What velocity must a 1340 kg car have in order to have the same momentum as a 2680 kg truck traveling at a velocity of 15 m/s to the west?
momentum = mass * velocity, so ...
Remember to say West.
3.0 x 10^1 m/s to the west
To find the velocity of the car, we can use the principle of conservation of momentum. According to this principle, the total momentum before an event is equal to the total momentum after the event, provided no external forces act on the system.
Let's denote the velocity of the car as v (to be determined) and the velocity of the truck as 15 m/s (given). The mass of the car is 1340 kg, and the mass of the truck is 2680 kg.

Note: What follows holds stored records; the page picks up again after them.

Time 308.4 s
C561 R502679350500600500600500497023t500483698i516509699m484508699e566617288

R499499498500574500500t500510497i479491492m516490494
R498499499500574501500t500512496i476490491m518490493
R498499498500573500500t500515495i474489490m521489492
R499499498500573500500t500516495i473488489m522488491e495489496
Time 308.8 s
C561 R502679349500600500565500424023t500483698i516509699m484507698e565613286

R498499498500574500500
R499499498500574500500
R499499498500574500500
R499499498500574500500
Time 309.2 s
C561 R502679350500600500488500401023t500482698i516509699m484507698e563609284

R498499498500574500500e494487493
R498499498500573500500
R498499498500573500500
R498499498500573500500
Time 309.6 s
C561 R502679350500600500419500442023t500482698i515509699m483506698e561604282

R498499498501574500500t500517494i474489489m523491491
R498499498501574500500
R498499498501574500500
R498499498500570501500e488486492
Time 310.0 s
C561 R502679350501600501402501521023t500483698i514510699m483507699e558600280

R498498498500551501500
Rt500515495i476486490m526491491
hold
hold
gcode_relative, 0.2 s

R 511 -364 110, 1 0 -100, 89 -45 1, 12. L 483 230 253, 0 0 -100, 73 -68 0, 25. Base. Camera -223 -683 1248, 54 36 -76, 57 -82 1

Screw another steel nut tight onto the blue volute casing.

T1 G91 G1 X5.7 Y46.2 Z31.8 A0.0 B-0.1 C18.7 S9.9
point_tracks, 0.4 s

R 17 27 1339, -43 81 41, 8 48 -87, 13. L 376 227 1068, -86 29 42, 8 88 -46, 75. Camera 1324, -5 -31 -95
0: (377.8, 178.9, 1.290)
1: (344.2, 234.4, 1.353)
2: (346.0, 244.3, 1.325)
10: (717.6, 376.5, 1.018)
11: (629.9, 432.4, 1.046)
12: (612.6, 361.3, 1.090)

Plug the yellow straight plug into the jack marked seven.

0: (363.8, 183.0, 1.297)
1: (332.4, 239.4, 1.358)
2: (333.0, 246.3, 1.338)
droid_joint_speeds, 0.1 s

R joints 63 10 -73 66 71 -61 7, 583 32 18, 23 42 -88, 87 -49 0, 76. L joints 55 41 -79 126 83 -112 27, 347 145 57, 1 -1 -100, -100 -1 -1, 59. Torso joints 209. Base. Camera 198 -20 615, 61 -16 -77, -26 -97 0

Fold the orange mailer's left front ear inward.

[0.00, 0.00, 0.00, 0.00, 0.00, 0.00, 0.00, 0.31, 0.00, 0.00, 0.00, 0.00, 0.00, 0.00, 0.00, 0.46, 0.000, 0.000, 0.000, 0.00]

The momentum of an object is given by the product of its mass and velocity. So, the momentum of the truck can be calculated as follows:
Momentum of truck = Mass of truck × Velocity of truck
= 2680 kg × 15 m/s
= 40200 kg·m/s
Since the total momentum before the event is equal to the total momentum after the event, the momentum of the car should be equal to the momentum of the truck:
Momentum of car = Momentum of truck
= 40200 kg·m/s
Now, we can solve for the velocity of the car:
Momentum of car = Mass of car × Velocity of car
40200 kg·m/s = 1340 kg × Velocity of car
To isolate the velocity of the car, we divide both sides of the equation by the mass of the car:
Velocity of car = 40200 kg·m/s / 1340 kg
Simplifying the equation, we get:
Velocity of car ≈ 30 m/s
Therefore, the car must have a velocity of approximately 30 m/s to have the same momentum as the truck.